Former Japanese Prime Minister Yukio Hatoyama proposed the crown prince of Japan should visit South Korea after he becomes the new emperor in May to mend ties between the two neighbors. The process may not be simple, but the visit would help “bilateral relations take leaps,” he told a forum in Seoul on Friday hosted by the Korea Dialogue Academy and International Conference for Peace in East Asia. No emperor of Japan has ever visited Korea.

Hatoyama pointed out that the European Union began with the integration of the coal and steel industries. He recommended a pan-Asian peace community that includes the Association of Southeast Asian Nations (Asean) and three East Asian members Korea, China, and Japan. Haruki Wada, a professor emeritus of the University of Tokyo, stressed the two countries must work to normalize and develop their relationship more than ever.

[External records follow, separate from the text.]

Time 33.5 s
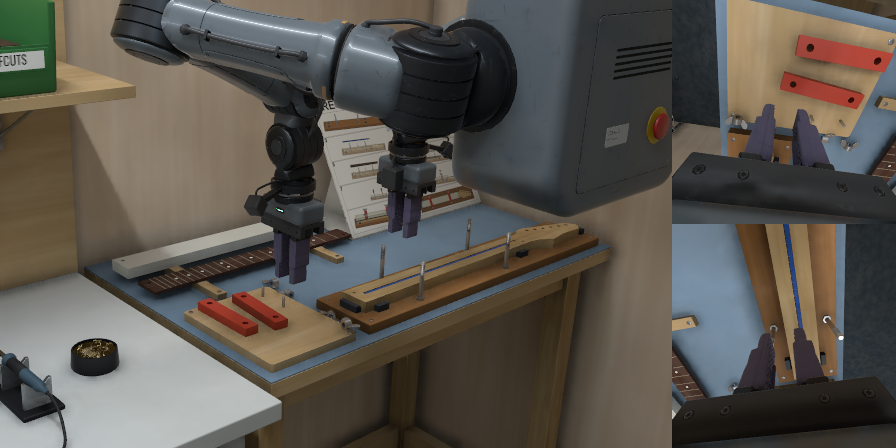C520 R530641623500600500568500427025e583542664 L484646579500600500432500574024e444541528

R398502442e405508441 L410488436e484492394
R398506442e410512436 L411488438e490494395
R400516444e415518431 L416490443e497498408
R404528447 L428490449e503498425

Hatoyama, prime minister from 2009 to 2010, knelt in front of the Seodaemun Prison History Hall in Seoul in 2015 in a symbolic atonement for war aggressions. The two governments must pay heed to the voices of the veteran Japanese statesman and historian. It may not be easy, but the idea of the new emperor visiting Korea and creating a peace community are worth consideration.

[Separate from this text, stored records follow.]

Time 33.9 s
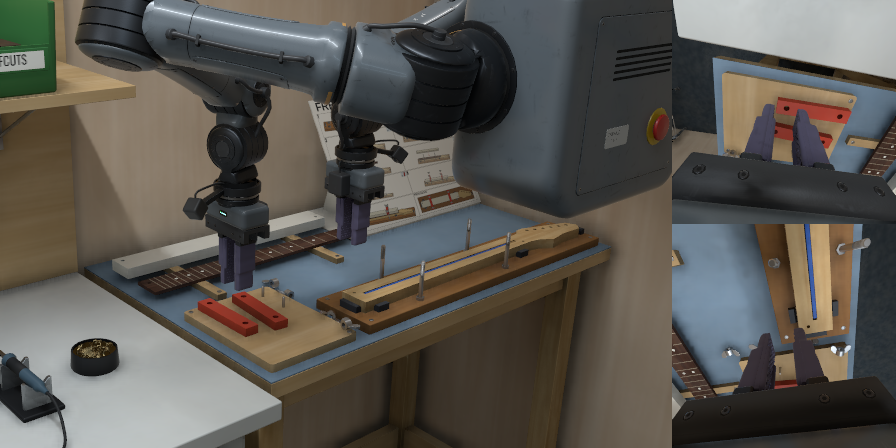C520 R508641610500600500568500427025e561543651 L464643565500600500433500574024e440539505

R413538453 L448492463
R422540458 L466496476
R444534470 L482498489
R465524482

U.S. Ambassador to Seoul Harry Harris relayed last Wednesday U.S. President Donald Trump’s message desiring improvement in Korea-Japan ties for reciprocal benefits to the three allies. Washington has begun to express frustration over the stalemate between its two closest Asian allies after keeping to the sidelines over the last two years. During a meeting Thursday with Japanese businessmen who had been invited among other foreign CEOs to the Blue House, President Moon Jae-in also showed a more proactive attitude, saying economic affairs should not been seen in a political context. His words may indicate a development since Seoul had more or less given up on dialogue with Tokyo after the Japanese government vehemently responded toward the Korean Supreme Court’s rulings on compensations on wartime forced labor. But actions must follow words.

Bilateral trade reached $85.2 billion last year, and over 10 million people have crossed the borders of the two countries. Tokyo’s persistent insistence on sanctions on North Korea helped encourage the Trump administration to walk away from an unsatisfactory deal with North Korea in Hanoi, Vietnam. South Korea would be disadvantaged on both the economic and diplomatic front if it stays unfriendly with Japan. Tokyo likewise needs Seoul to contain North Korea’s nuclear development and keep up leadership in East Asia. The two leaders must meet and find ways to normalize their relationship for mutual benefit.